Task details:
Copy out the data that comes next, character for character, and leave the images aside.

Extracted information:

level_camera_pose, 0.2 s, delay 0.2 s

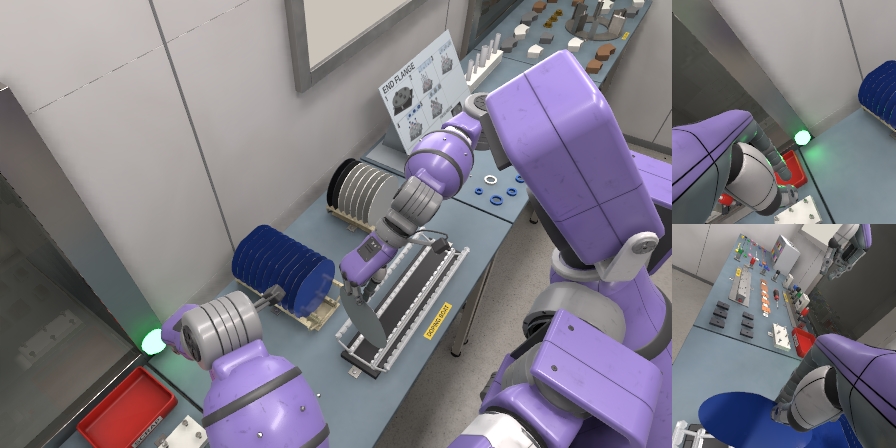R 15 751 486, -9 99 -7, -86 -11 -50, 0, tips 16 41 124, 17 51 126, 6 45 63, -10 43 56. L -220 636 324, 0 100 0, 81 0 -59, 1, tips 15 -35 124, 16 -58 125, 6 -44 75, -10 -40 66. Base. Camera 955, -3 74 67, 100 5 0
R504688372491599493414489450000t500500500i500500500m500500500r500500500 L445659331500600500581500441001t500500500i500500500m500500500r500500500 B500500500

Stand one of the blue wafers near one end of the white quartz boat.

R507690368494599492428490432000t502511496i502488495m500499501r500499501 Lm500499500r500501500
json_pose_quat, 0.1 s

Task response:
level_camera_pose, 0.2 s, delay 0.2 s

R 15 751 486, -9 99 -7, -86 -11 -50, 0, tips 16 41 124, 17 51 126, 6 45 63, -10 43 56. L -220 636 324, 0 100 0, 81 0 -59, 1, tips 15 -35 124, 16 -58 125, 6 -44 75, -10 -40 66. Base. Camera 955, -3 74 67, 100 5 0
R504688372491599493414489450000t500500500i500500500m500500500r500500500 L445659331500600500581500441001t500500500i500500500m500500500r500500500 B500500500

Stand one of the blue wafers near one end of the white quartz boat.

R507690368494599492428490432000t502511496i502488495m500499501r500499501 Lm500499500r500501500
json_pose_quat, 0.1 s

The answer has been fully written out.